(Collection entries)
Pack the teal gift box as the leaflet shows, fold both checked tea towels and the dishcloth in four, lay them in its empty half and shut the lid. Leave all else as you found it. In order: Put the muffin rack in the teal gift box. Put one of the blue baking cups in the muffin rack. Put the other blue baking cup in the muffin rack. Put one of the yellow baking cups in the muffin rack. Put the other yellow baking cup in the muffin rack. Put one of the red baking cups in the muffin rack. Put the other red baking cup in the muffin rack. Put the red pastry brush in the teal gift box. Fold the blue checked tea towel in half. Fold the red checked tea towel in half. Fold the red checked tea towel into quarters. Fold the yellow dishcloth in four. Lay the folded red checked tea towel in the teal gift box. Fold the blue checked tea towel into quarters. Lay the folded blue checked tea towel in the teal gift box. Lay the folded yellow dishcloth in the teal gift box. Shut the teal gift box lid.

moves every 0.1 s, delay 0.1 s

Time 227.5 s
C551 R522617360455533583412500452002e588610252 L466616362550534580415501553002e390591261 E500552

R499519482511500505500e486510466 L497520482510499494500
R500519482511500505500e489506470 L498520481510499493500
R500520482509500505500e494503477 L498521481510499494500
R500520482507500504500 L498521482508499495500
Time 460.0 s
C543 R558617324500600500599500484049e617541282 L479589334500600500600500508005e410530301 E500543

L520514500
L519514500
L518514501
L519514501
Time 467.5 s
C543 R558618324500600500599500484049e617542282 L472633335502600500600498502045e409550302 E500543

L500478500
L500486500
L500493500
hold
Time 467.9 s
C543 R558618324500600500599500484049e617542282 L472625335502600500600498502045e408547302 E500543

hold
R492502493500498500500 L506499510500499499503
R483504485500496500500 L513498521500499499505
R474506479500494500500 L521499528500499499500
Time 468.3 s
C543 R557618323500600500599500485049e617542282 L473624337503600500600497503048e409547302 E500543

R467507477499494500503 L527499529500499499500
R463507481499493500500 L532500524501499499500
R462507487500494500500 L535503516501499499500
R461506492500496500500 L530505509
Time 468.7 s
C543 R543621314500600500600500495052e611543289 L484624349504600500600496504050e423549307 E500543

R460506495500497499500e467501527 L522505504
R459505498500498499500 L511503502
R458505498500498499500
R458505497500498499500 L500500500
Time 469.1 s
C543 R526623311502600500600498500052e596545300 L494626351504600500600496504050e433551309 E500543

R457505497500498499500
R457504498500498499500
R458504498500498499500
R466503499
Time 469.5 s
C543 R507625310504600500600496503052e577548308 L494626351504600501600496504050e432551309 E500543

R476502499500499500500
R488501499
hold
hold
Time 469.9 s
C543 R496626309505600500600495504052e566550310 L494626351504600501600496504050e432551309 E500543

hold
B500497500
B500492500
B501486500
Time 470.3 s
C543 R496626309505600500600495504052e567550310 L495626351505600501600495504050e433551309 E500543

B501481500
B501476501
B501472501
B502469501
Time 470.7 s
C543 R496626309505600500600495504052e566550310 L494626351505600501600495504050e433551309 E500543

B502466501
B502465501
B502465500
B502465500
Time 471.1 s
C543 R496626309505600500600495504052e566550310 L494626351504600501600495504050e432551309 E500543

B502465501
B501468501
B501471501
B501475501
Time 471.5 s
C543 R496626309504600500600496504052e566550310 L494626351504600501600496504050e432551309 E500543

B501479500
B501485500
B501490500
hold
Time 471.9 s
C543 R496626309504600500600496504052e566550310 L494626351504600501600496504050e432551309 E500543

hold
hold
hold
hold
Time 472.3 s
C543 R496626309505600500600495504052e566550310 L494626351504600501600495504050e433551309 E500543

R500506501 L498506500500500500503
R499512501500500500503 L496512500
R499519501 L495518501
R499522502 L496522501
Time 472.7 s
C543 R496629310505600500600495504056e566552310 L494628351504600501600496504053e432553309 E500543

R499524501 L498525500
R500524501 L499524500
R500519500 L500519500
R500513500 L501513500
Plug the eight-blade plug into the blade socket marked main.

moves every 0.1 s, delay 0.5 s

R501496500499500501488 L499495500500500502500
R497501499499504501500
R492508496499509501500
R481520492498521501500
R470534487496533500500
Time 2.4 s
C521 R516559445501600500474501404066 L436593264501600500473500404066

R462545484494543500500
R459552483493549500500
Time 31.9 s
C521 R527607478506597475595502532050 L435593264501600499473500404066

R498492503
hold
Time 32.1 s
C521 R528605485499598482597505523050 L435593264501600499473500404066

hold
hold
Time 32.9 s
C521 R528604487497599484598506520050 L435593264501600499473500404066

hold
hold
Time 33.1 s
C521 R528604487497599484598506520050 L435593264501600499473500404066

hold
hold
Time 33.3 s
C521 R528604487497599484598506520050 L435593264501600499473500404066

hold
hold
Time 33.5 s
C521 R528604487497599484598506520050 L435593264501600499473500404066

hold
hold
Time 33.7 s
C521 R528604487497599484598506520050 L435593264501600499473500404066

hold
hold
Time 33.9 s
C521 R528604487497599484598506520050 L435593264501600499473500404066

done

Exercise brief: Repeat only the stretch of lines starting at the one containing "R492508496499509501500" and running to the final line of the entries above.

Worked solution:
R492508496499509501500
R481520492498521501500
R470534487496533500500
Time 2.4 s
C521 R516559445501600500474501404066 L436593264501600500473500404066

R462545484494543500500
R459552483493549500500
Time 31.9 s
C521 R527607478506597475595502532050 L435593264501600499473500404066

R498492503
hold
Time 32.1 s
C521 R528605485499598482597505523050 L435593264501600499473500404066

hold
hold
Time 32.9 s
C521 R528604487497599484598506520050 L435593264501600499473500404066

hold
hold
Time 33.1 s
C521 R528604487497599484598506520050 L435593264501600499473500404066

hold
hold
Time 33.3 s
C521 R528604487497599484598506520050 L435593264501600499473500404066

hold
hold
Time 33.5 s
C521 R528604487497599484598506520050 L435593264501600499473500404066

hold
hold
Time 33.7 s
C521 R528604487497599484598506520050 L435593264501600499473500404066

hold
hold
Time 33.9 s
C521 R528604487497599484598506520050 L435593264501600499473500404066

done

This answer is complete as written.